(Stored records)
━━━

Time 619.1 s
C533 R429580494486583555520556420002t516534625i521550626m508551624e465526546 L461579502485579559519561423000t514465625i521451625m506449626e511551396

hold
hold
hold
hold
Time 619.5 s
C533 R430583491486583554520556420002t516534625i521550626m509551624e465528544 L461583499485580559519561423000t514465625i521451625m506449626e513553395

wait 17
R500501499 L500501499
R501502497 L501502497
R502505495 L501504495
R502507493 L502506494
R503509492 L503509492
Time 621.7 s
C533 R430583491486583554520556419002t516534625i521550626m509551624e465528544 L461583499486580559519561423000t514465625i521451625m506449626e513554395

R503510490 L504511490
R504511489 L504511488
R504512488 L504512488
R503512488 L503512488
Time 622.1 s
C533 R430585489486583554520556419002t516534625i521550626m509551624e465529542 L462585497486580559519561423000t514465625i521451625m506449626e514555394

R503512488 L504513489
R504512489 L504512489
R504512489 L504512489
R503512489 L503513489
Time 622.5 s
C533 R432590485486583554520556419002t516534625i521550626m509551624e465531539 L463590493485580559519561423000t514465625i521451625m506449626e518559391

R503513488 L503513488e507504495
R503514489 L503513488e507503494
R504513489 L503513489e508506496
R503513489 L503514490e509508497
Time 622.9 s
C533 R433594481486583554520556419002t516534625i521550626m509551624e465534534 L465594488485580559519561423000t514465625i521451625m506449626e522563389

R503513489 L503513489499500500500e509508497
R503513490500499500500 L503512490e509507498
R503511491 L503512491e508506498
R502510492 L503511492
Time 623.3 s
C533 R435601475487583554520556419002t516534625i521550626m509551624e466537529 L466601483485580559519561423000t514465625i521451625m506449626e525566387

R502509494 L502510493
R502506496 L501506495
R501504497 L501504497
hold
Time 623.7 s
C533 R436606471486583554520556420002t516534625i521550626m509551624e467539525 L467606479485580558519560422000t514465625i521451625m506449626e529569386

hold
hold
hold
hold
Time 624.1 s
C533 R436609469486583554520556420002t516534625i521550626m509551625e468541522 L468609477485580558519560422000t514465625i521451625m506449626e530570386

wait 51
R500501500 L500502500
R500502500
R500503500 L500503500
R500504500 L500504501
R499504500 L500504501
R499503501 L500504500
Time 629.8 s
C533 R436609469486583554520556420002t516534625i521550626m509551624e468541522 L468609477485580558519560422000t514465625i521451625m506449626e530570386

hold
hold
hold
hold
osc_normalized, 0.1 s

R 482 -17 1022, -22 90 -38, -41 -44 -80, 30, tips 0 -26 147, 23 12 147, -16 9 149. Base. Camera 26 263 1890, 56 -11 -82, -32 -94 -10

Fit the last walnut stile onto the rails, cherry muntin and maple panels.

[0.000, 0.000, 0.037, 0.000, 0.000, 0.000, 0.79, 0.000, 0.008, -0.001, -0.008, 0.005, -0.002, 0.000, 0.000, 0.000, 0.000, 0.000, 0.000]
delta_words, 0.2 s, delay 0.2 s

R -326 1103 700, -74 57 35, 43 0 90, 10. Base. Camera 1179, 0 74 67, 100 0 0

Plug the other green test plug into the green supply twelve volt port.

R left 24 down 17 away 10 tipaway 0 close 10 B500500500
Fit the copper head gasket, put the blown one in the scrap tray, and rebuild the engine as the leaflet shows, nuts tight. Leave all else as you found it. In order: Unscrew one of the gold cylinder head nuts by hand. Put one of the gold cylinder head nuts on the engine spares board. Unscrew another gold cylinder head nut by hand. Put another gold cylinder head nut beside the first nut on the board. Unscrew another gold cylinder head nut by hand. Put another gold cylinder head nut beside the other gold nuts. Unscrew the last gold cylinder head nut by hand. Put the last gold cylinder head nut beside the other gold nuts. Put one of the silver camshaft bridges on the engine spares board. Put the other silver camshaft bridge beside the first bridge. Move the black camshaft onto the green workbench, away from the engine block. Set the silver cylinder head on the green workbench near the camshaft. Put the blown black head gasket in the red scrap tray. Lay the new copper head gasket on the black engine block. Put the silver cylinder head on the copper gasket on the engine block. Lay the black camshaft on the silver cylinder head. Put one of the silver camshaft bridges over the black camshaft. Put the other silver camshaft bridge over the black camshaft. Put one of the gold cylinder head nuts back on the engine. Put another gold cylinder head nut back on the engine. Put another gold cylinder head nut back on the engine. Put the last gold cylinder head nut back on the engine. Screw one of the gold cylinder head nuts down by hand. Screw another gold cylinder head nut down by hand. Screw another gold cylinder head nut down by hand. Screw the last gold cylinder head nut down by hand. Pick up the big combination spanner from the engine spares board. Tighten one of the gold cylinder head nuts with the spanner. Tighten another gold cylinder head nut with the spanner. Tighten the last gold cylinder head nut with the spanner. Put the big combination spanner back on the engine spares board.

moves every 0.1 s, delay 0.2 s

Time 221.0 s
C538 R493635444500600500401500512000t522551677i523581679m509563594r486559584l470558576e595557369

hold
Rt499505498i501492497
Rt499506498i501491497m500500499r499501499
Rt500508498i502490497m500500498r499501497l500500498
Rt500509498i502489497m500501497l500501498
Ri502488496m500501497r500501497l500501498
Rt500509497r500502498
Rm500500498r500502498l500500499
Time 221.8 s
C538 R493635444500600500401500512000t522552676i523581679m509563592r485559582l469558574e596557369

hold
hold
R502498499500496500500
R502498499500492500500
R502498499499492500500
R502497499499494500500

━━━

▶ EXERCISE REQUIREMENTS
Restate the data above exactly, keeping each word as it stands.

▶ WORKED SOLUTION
Time 619.1 s
C533 R429580494486583555520556420002t516534625i521550626m508551624e465526546 L461579502485579559519561423000t514465625i521451625m506449626e511551396

hold
hold
hold
hold
Time 619.5 s
C533 R430583491486583554520556420002t516534625i521550626m509551624e465528544 L461583499485580559519561423000t514465625i521451625m506449626e513553395

wait 17
R500501499 L500501499
R501502497 L501502497
R502505495 L501504495
R502507493 L502506494
R503509492 L503509492
Time 621.7 s
C533 R430583491486583554520556419002t516534625i521550626m509551624e465528544 L461583499486580559519561423000t514465625i521451625m506449626e513554395

R503510490 L504511490
R504511489 L504511488
R504512488 L504512488
R503512488 L503512488
Time 622.1 s
C533 R430585489486583554520556419002t516534625i521550626m509551624e465529542 L462585497486580559519561423000t514465625i521451625m506449626e514555394

R503512488 L504513489
R504512489 L504512489
R504512489 L504512489
R503512489 L503513489
Time 622.5 s
C533 R432590485486583554520556419002t516534625i521550626m509551624e465531539 L463590493485580559519561423000t514465625i521451625m506449626e518559391

R503513488 L503513488e507504495
R503514489 L503513488e507503494
R504513489 L503513489e508506496
R503513489 L503514490e509508497
Time 622.9 s
C533 R433594481486583554520556419002t516534625i521550626m509551624e465534534 L465594488485580559519561423000t514465625i521451625m506449626e522563389

R503513489 L503513489499500500500e509508497
R503513490500499500500 L503512490e509507498
R503511491 L503512491e508506498
R502510492 L503511492
Time 623.3 s
C533 R435601475487583554520556419002t516534625i521550626m509551624e466537529 L466601483485580559519561423000t514465625i521451625m506449626e525566387

R502509494 L502510493
R502506496 L501506495
R501504497 L501504497
hold
Time 623.7 s
C533 R436606471486583554520556420002t516534625i521550626m509551624e467539525 L467606479485580558519560422000t514465625i521451625m506449626e529569386

hold
hold
hold
hold
Time 624.1 s
C533 R436609469486583554520556420002t516534625i521550626m509551625e468541522 L468609477485580558519560422000t514465625i521451625m506449626e530570386

wait 51
R500501500 L500502500
R500502500
R500503500 L500503500
R500504500 L500504501
R499504500 L500504501
R499503501 L500504500
Time 629.8 s
C533 R436609469486583554520556420002t516534625i521550626m509551624e468541522 L468609477485580558519560422000t514465625i521451625m506449626e530570386

hold
hold
hold
hold
osc_normalized, 0.1 s

R 482 -17 1022, -22 90 -38, -41 -44 -80, 30, tips 0 -26 147, 23 12 147, -16 9 149. Base. Camera 26 263 1890, 56 -11 -82, -32 -94 -10

Fit the last walnut stile onto the rails, cherry muntin and maple panels.

[0.000, 0.000, 0.037, 0.000, 0.000, 0.000, 0.79, 0.000, 0.008, -0.001, -0.008, 0.005, -0.002, 0.000, 0.000, 0.000, 0.000, 0.000, 0.000]
delta_words, 0.2 s, delay 0.2 s

R -326 1103 700, -74 57 35, 43 0 90, 10. Base. Camera 1179, 0 74 67, 100 0 0

Plug the other green test plug into the green supply twelve volt port.

R left 24 down 17 away 10 tipaway 0 close 10 B500500500
Fit the copper head gasket, put the blown one in the scrap tray, and rebuild the engine as the leaflet shows, nuts tight. Leave all else as you found it. In order: Unscrew one of the gold cylinder head nuts by hand. Put one of the gold cylinder head nuts on the engine spares board. Unscrew another gold cylinder head nut by hand. Put another gold cylinder head nut beside the first nut on the board. Unscrew another gold cylinder head nut by hand. Put another gold cylinder head nut beside the other gold nuts. Unscrew the last gold cylinder head nut by hand. Put the last gold cylinder head nut beside the other gold nuts. Put one of the silver camshaft bridges on the engine spares board. Put the other silver camshaft bridge beside the first bridge. Move the black camshaft onto the green workbench, away from the engine block. Set the silver cylinder head on the green workbench near the camshaft. Put the blown black head gasket in the red scrap tray. Lay the new copper head gasket on the black engine block. Put the silver cylinder head on the copper gasket on the engine block. Lay the black camshaft on the silver cylinder head. Put one of the silver camshaft bridges over the black camshaft. Put the other silver camshaft bridge over the black camshaft. Put one of the gold cylinder head nuts back on the engine. Put another gold cylinder head nut back on the engine. Put another gold cylinder head nut back on the engine. Put the last gold cylinder head nut back on the engine. Screw one of the gold cylinder head nuts down by hand. Screw another gold cylinder head nut down by hand. Screw another gold cylinder head nut down by hand. Screw the last gold cylinder head nut down by hand. Pick up the big combination spanner from the engine spares board. Tighten one of the gold cylinder head nuts with the spanner. Tighten another gold cylinder head nut with the spanner. Tighten the last gold cylinder head nut with the spanner. Put the big combination spanner back on the engine spares board.

moves every 0.1 s, delay 0.2 s

Time 221.0 s
C538 R493635444500600500401500512000t522551677i523581679m509563594r486559584l470558576e595557369

hold
Rt499505498i501492497
Rt499506498i501491497m500500499r499501499
Rt500508498i502490497m500500498r499501497l500500498
Rt500509498i502489497m500501497l500501498
Ri502488496m500501497r500501497l500501498
Rt500509497r500502498
Rm500500498r500502498l500500499
Time 221.8 s
C538 R493635444500600500401500512000t522552676i523581679m509563592r485559582l469558574e596557369

hold
hold
R502498499500496500500
R502498499500492500500
R502498499499492500500
R502497499499494500500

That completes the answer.